If only this film had gone completely to the dog
Every now and then, a movie comes along and presents the debut of a performer so gifted, so startlingly vivid, that you can't help but sit...
Seattle Times movie critic
Every now and then, a movie comes along and presents the debut of a performer so gifted, so startlingly vivid, that you can't help but sit up straighter in your seat, staring in amazement at the screen, scanning the end credits for the name of this talented star-in-the-making. In "Undiscovered," that performer is Tyson the Skateboarding Bulldog, playing the role of Tyson, the lead actor's pet dog.
He's a rather squat canine who, as his moniker indicates, rides a skateboard all by himself, using his stubby little legs to gather speed, then standing majestically on the vehicle as it glides down the street.
Tyson does this in an almost offhand manner, with the coolness of a young James Dean, if Dean were a chunky bulldog with his tongue hanging out.

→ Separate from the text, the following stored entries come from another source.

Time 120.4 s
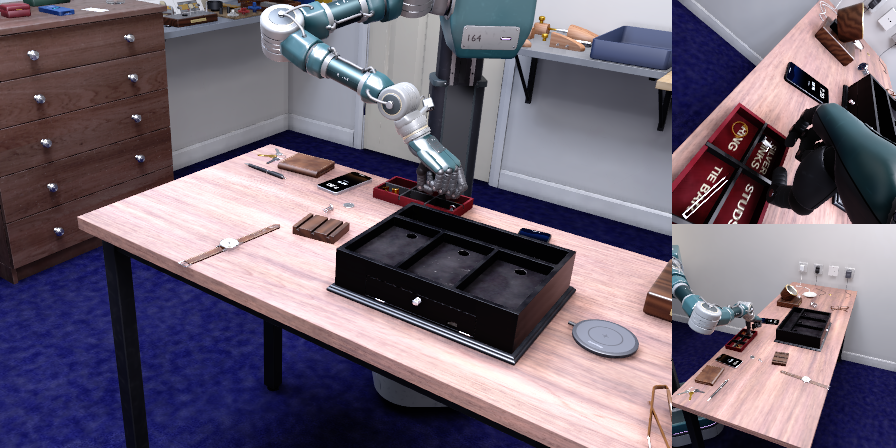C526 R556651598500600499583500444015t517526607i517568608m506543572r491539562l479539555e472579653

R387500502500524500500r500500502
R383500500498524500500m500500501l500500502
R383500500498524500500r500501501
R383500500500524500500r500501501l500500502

It's a pleasure to watch, and an indication of a young performer (well, I'm guessing he's young — it's kind of hard to tell with dogs) with a bright future ahead of him.
The rest of the movie? Oh, you would have to go and ask me, wouldn't you, and ruin my good mood. "Undiscovered," directed by Meiert Avis (who's mostly known for commercials and music videos), might be tolerable for teenagers, but the rest of us should steer clear. It's a romantic comedy about two young people named Luke Falcon (Steven Strait) and Brier Tucket (Pell James) — and those names should give you your first hint of what kind of movie this is. It's contrived, cutesy and quickly tiresome.

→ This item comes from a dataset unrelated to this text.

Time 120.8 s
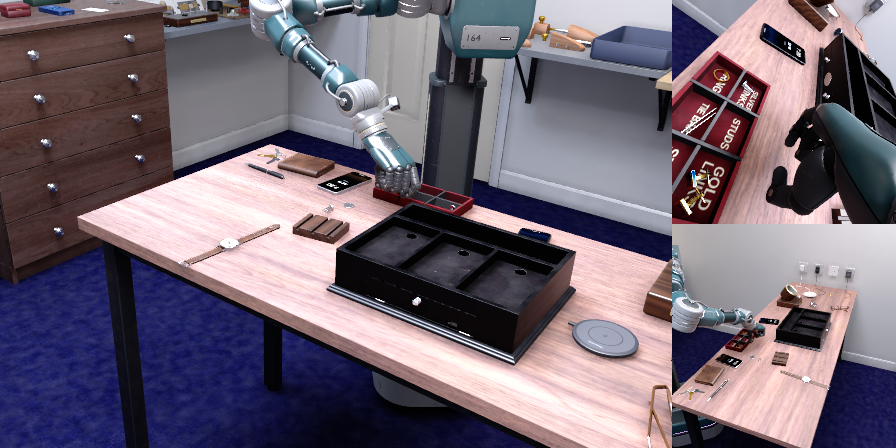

Luke is a musician and Brier is a model, and they meet accidentally in New York on the subway, and then meet accidentally again, almost immediately, in Los Angeles, because apparently they're the only two people in the world. They're attracted to each other, but she sort of has a boyfriend, and the story dithers about for 97 very long minutes.
During this time, we meet various other nice-looking twentysomethings in L.A., including the actress Clea (played by a twitchy Ashlee Simpson, who apparently has a great deal to learn about the power of stillness); Luke's brother Euan (Kip Pardue); a random Brazilian supermodel (Shannyn Sossamon); and a bunch of extra-bitchy acting students from Clea's class. None hold any interest.
Avis shoots it all as if it's a music video (and toward the end, as Simpson sings the song "Undiscovered," it actually becomes one) or as if wiggly handheld shots or merry-go-round-swirling cameras can give the material more importance than it's earned. Unfortunately, it can't. But did I mention that dog?